At the end of this session, Fleury and Mike Bales stayed on for another 10-15 minutes on lateral movement. Fleury would start at the top of the crease and go down into a butterfly, then he had to move laterally back to the post as Bales took a shot.
The second group was lightly attended, with many players getting the day off. Jarry and Murray were in goal. Skaters were MacIntyre, Marcantuoni, Kostopoulos, Dea, Thompson, McNeill, Seymour, D'Agostino, and Bortuzzo. Bortuzzo's the only name on that list that figures to be on the opening night roster. This session was run by John Hynes, and was a pretty up-tempo practice. It also focused on skill; lots of skating, stickhandling, passing and shooting. Only having 9 skaters meant there wasn't much time to stand around.
At one point the nets were moved to the sideboards to create a smaller rink as they've done before. A 3-on-3 hockey followed, but with a twist. In each end, there were two attackers and a defender that were free to skate around wherever they wanted, but they couldn't cross the imaginary center ice line. The setup made for some fast-paced hockey with lots of quick transitions.

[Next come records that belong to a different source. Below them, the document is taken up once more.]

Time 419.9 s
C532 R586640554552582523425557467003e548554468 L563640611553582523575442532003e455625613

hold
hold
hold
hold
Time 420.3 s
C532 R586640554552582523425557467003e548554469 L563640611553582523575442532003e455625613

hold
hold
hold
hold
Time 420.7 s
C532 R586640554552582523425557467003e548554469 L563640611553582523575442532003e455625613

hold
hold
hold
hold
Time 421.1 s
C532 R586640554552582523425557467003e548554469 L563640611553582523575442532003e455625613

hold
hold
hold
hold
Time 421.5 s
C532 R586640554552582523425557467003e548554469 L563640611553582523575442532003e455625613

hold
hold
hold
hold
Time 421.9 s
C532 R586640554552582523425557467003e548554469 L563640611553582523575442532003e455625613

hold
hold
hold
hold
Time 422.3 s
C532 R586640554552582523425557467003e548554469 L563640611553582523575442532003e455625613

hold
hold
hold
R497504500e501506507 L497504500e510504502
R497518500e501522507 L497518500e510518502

Dea jumped out at me here, but not offensively like you might think; it was when he was defending at one end. He was getting his stick on a lot of passes, was beating people to loose pucks, and even had a takeaway. Now to be fair, it's not like he had to defend a Crosby or Malkin, but he still made the plays and the effort level was pretty good. I wasn't expecting that out of an offensive-minded kid from an offensive league like the QMJHL.
Dea and Marcantuoni are both listed at 5'11, but Marcantuoni looks taller. Maybe it's just the extra muscle. He's listed at 203; Dea 176.
Things finished up with a breakaway relay. If you didn't score, you had to retrieve the puck and take it back to center ice. You also had to get off the ice before the next guy could leave the bench. If a guy came on early, Hynes would award a free shot to the other team. Dea had a couple nice moves, but the guy who stuck out for me was D'Agostino. I don't know if he had any experience in the shootout (some college leagues use it, some don't), but he looks like he'll do really well in them. He's a really agile skater and has good hands. He's just looks really fluid out there.
Thus ends yet another training camp for me. Thanks to Jason Seidling of the Penguins for the access the past four days, thanks to RJ for giving these ramblings a home, and thanks to you guys for reading.